THE BLASTED DESERT Chapter Nineteen

27 Feb

19. JUST TOO LATE?

Before Imageous and his three companions arrive at Swanspottle and get on with their lives, let me provide the reader with a little history of the place. A few miles from the larger town of Brumpton and tucked tidily in the country, Swanspottle consists almost entirely of a pub, a church and a single row of cottages together with open countryside. It along that single row of coattages that one Griselda Entwhistle lives, but her stories are told elsewhere.

The pub, The Crown and Anchor is run by Thomas the Greek (who has never been Greek), a landlord who cares for the health of his best customers by diluting his draught beer in order to a) make it less toxic and b) increase his profits. Whether he achieves a) is uncertain, but he certainly manages to do b). It has also been noted that his standards of hygiene are, to be generous, filthy.

The pub has a large car-park with room for more cars than are ever likely to call at the place, and in order to further enhance his profit margin Thomas the Greek is perfectly happy to hire most of it out to all comers as long as they can afford his charges.

Which all goes to illustrate that when he’d let a travelling fairground hire it there was precious little room for customers to park and even less for Enid and her helicopter to find a cosy spot to land.

“There’s a spot. I think I can squeeze in. Just about.” she murmured, looking down as carefully as she could whilst Alphonse massaged her knee and as high up her thigh as propriety allowed. “Best be careful, though, there’s an ambulance just round the corner and I don’t think it’s there to rescue anyone scalped by my rotor-blades! So let’s squeeze in!”

“And I can squeeze in just here,” he perved, grinning in a most unmedical way.

“Now don’t forget you’re a doctor!” she reproved, “and let me concentrate or we’ll all end up as sausage meat.”

Enid eased the helicopter down towards a corner of the fairground. The down-draft from its blades created havoc on the Throw a Dart and Win a Teddy stall, and the toddler’s train was derailed on a tight corner. But downwards she eased her great metal bird until it had settled onto tarmac with only a few feet separating it from the Crown and Anchor wall and even less from the Ghost Train.

Thomas the Greek appeared in the doorway., his hands on his waist and rage on his face.

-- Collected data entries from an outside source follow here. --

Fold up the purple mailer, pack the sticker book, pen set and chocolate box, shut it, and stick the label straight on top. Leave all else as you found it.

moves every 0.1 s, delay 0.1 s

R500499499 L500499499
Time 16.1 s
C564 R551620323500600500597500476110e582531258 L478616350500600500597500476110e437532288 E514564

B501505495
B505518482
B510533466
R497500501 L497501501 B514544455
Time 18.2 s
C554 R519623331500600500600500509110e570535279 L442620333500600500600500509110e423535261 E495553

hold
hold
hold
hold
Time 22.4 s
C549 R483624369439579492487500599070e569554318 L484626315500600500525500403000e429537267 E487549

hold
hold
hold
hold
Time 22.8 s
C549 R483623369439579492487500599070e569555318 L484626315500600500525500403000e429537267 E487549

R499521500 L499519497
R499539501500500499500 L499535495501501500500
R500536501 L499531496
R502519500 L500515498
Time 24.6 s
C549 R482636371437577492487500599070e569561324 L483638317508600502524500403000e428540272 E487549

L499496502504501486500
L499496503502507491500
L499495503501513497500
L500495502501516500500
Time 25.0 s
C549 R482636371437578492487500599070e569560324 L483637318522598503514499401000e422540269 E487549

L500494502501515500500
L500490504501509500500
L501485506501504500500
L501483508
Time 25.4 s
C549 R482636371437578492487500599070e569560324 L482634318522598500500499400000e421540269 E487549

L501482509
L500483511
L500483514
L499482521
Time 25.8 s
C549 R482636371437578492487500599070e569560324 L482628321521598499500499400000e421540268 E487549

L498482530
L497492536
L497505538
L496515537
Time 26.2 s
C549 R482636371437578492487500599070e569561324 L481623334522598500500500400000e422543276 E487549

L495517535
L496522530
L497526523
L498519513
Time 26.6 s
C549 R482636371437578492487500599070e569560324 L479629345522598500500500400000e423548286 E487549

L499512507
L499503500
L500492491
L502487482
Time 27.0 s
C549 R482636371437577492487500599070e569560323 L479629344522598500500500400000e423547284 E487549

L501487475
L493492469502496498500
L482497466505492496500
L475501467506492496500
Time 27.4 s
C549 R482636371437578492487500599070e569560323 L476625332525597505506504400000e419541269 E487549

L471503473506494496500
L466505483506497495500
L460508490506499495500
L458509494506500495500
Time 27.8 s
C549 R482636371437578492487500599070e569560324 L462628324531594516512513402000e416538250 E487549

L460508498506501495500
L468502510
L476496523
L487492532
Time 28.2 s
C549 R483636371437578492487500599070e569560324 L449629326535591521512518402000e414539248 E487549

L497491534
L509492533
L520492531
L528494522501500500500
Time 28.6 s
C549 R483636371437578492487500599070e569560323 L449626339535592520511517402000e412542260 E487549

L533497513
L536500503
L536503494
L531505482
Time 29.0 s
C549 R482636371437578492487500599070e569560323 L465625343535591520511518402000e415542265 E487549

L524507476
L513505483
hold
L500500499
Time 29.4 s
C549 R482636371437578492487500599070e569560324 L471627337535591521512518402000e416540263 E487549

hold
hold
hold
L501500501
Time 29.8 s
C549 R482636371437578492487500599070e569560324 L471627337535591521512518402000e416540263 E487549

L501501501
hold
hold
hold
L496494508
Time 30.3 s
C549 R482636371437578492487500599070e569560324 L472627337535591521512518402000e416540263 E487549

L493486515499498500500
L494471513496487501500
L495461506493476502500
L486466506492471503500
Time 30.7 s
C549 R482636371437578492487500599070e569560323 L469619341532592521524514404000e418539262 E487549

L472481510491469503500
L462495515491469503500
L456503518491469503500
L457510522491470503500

He didn’t like the noise and the way the descending helicopter had sent waves of air-born dust though the door and into his already dusty lounge bar and he didn’t like the way that potential customers had been halted on their way to the inside of his pub out of a mixture of curiosity and fear and had consequently stayed on the outside, staring.

“What are you doing putting that thing there?” he bellowed, and Enid climbed out of the pilot seat, exposing far too much of her delicious legs and a patch of glimmering white silk as she did so. I doubt she did that deliberately, but bearing in mind her long history as a fallen woman it’s highly probable that she did. Either way, Thomas the Greek needed to use a greasy towel, the one he used for drying drinking glasses, to cover his embarrassment, and that barely proved sufficient when he remembered he’d left his flies undone.

“What a charming little pub,” enthused Enid.

“I don’t like it,” almost stammered Imageous as he put his second foot onto terra firma and breathed a sigh of relief.

“I’ll have a pint,” declared Bertie, who had almost recovered from his years as a novice at the old Monastery, where alcohol was unknown, as were all stimulants with the exception of prayer.

“Not too quick, my boy,” snarled Alphonse, “we’ve come here for a purpose and when that’s over and done with we’ll all have a hearty drink before Enid pilots us back home.”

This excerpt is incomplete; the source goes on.